3.2. Awareness of core TB information
The overall awareness rate of core TB information among all surveyed PLWH was 57.1%. Specifically, 86.7% of the respondents recognized that TB is an infectious disease; however, only 57.3% were aware of the primary transmission route of TB, nearly a quarter could not identify suspected TB symptoms, only 37.3% knew effective preventive measures against TB transmission, and merely 28.0% understood that TB is curable (Table 2).
Table 2.
Awareness of core information on TB among people living with HIV (N = 225).
| Core TB information item | Correct responses, n | Awareness rate, % |
|---|---|---|
| (1) TB is a chronic infectious disease | 195 | 86.7 |
| (2) TB is primarily transmitted through the respiratory tract | 129 | 57.3 |
| (3) A persistent cough and expectoration lasting more than two weeks are presumptive symptoms of TB | 171 | 76.0 |
| (4) Avoiding spitting, covering the mouth and nose when coughing or sneezing, and wearing masks can reduce TB transmission | 84 | 37.3 |
| (5) TB is a curable disease in the vast majority of cases | 63 | 28.0 |
| Overall | 642 | 57.1 |
No statistically significant differences in overall TB awareness rates were observed according to sex, ethnicity, or personal monthly income (all p > 0.05).
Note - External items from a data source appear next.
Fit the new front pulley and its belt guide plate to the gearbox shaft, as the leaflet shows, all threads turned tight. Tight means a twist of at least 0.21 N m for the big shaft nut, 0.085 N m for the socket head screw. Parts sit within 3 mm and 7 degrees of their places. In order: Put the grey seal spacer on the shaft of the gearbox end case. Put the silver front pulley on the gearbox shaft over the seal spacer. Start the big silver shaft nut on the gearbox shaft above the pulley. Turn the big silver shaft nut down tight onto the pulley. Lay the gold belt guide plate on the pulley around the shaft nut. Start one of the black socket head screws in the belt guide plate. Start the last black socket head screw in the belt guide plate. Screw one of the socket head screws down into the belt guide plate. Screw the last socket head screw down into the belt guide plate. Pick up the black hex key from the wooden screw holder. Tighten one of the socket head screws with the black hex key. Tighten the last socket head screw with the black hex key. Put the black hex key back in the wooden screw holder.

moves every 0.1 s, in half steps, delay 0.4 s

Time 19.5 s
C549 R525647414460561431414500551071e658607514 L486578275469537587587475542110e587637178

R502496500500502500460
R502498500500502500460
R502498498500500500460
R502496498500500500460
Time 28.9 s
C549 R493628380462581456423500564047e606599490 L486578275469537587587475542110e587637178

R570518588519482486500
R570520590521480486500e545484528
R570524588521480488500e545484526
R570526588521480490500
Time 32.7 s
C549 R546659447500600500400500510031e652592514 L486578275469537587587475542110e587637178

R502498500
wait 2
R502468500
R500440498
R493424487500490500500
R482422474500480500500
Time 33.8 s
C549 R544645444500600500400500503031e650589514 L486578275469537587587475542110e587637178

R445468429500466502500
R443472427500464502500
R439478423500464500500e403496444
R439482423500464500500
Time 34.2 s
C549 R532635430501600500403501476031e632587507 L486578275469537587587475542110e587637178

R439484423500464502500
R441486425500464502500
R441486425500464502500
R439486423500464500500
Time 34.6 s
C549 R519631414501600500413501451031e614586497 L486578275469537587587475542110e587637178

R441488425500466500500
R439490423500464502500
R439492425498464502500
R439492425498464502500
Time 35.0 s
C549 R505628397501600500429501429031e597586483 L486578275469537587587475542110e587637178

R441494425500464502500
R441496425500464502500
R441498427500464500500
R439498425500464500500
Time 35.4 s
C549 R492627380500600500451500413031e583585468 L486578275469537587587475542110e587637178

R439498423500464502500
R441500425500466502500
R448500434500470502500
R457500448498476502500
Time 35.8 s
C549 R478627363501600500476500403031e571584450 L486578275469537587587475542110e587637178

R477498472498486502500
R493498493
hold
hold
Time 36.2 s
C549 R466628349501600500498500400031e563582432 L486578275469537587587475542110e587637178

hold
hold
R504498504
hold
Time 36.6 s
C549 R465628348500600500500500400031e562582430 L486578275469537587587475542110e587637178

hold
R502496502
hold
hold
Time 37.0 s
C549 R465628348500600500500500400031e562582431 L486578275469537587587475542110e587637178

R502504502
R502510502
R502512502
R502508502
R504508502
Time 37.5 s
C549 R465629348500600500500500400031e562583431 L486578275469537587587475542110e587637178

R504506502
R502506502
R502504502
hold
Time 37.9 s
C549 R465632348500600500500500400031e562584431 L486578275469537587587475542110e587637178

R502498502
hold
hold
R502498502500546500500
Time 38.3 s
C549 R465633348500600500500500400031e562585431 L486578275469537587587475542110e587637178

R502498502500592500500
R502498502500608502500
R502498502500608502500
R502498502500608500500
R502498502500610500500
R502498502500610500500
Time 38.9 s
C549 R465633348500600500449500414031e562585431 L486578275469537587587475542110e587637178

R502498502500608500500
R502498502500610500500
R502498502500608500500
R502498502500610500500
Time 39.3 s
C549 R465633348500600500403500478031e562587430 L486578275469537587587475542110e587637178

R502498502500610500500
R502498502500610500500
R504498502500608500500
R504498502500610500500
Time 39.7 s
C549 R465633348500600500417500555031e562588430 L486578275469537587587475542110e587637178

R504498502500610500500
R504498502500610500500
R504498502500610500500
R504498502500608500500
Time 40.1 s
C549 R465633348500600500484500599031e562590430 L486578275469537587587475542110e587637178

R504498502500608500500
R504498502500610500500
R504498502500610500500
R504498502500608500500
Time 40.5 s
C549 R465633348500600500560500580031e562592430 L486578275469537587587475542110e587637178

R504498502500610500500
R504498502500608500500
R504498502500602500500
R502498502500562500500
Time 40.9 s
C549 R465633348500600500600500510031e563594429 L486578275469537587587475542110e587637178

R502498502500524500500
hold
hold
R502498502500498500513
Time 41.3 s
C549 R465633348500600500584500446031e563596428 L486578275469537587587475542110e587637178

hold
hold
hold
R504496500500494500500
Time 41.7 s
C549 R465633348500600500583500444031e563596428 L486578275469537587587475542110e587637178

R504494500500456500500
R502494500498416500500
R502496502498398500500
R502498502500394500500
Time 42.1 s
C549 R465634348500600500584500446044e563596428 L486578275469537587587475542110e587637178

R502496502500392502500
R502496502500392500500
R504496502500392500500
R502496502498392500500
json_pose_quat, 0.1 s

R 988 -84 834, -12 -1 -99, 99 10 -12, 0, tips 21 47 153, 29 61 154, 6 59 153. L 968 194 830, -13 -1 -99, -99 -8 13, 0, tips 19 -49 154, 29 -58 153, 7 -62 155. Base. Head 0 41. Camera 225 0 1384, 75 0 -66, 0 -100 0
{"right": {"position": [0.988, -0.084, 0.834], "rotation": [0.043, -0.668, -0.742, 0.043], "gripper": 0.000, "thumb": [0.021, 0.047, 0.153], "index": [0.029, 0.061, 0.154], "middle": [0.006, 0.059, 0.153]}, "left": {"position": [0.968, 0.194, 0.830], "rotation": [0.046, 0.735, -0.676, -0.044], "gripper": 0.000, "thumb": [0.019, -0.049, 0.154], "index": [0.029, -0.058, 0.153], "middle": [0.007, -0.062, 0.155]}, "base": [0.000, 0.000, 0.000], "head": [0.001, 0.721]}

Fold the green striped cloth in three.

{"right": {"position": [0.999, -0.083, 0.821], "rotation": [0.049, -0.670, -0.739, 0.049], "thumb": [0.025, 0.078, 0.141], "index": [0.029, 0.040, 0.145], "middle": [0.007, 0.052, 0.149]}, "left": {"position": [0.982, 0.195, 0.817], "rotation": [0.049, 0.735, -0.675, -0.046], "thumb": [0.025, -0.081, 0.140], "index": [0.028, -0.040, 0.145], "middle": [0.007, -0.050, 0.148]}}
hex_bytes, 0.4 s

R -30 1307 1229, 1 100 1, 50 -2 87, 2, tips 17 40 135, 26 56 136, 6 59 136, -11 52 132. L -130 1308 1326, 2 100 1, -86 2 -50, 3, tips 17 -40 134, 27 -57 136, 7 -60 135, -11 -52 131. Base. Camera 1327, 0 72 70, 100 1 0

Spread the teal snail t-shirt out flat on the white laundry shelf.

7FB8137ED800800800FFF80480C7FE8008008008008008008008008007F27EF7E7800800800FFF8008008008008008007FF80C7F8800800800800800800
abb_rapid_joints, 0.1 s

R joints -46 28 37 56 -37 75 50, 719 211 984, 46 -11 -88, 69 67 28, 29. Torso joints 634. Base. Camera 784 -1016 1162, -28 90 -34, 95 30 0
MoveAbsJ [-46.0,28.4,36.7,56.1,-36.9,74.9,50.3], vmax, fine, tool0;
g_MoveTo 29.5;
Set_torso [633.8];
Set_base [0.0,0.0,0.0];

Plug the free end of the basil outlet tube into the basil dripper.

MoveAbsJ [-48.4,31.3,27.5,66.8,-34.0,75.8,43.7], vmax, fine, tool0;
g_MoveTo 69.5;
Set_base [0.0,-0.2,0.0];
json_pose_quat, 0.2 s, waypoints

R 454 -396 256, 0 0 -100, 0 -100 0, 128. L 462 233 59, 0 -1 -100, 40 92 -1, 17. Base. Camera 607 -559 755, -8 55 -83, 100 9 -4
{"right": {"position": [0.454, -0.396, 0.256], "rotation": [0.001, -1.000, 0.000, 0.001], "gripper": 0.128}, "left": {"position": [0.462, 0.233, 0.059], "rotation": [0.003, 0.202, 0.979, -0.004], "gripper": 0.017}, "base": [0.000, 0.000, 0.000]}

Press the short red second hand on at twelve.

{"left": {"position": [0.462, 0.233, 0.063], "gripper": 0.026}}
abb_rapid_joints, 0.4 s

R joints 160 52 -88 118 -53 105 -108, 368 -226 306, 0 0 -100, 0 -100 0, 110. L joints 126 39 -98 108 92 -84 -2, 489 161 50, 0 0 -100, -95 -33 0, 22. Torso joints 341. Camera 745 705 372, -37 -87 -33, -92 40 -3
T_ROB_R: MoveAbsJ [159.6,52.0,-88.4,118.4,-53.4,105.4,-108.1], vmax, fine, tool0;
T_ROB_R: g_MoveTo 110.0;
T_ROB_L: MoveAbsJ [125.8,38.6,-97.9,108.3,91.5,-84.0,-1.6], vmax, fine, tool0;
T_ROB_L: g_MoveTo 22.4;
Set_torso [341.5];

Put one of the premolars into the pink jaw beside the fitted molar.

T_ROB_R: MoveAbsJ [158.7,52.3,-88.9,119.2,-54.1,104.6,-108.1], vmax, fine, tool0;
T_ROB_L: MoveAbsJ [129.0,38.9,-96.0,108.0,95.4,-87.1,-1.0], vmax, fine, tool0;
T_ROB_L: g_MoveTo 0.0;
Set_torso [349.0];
Participants residing in urban areas had a higher awareness rate than those residing in rural areas (62.8% vs. 53.5%, p = 0.002). Individuals with a high school education or higher had a markedly higher awareness rate than those with junior high school education or below (69.4% vs. 45.6%, p < 0.001). Differences in awareness rates were observed across occupation categories (p < 0.001), with the highest awareness rate in the “other occupations” group (71.7%), followed by agricultural workers (50.6%) and the unemployed/job-seeking group (49.3%). Similar differences were observed across marital status categories (p < 0.001), with the highest rate among unmarried participants (82.9%), compared to married (53.2%) and divorced or widowed (57.8%) participants (Table 3).
Table 3.
Disparities in tuberculosis awareness by sociodemographic characteristics among people living with HIV (N = 225).
| Characteristics | Number | Correct responses, n | Overall awareness rate, % | χ 2 | p-value |
|---|---|---|---|---|---|
| Age, year | 0.999 | 0.318 | |||
| 15–59 | 186 | 537 | 57.7 | ||
| ≥60 | 39 | 105 | 53.9 | ||
| Sex | 2.732 | 0.098 | |||
| Male | 114 | 339 | 59.5 | ||
| Female | 111 | 303 | 54.6 | ||
| Residence | 9.379 | 0.002 | |||
| Urban | 87 | 273 | 62.8 | ||
| Rural | 138 | 369 | 53.5 | ||
| Ethnicity | 0.108 | 0.742 | |||
| Han Chinese | 219 | 624 | 57.0 | ||
| Other ethnicities | 6 | 18 | 60.0 | ||
| Educational level | 64.938 | <0.001 | |||
| Junior high school or below | 117 | 267 | 45.6 | ||
| High school or above | 108 | 375 | 69.4 | ||
| Occupation | 46.157 | <0.001 | |||
| Agricultural worker | 108 | 273 | 50.6 | ||
| Unemployed/job-seeking | 45 | 111 | 49.3 | ||
| Other* | 72 | 258 | 71.7 | ||
| Marital status | 33.138 | <0.001 | |||
| Unmarried | 21 | 87 | 82.9 | ||
| Married | 150 | 399 | 53.2 | ||
| Divorced/widowed | 54 | 156 | 57.8 | ||
| Monthly income, Chinese Yuan (RMB) | 2.881 | 0.237 | |||
| ≤2,999 | 117 | 330 | 56.4 | ||
| 3,000–5,999 | 90 | 267 | 59.3 | ||
| ≥6,000 | 18 | 45 | 50.0 |
RMB, Renminbi-the official currency of China; *Including commercial service workers, technical personnel, industrial workers and students.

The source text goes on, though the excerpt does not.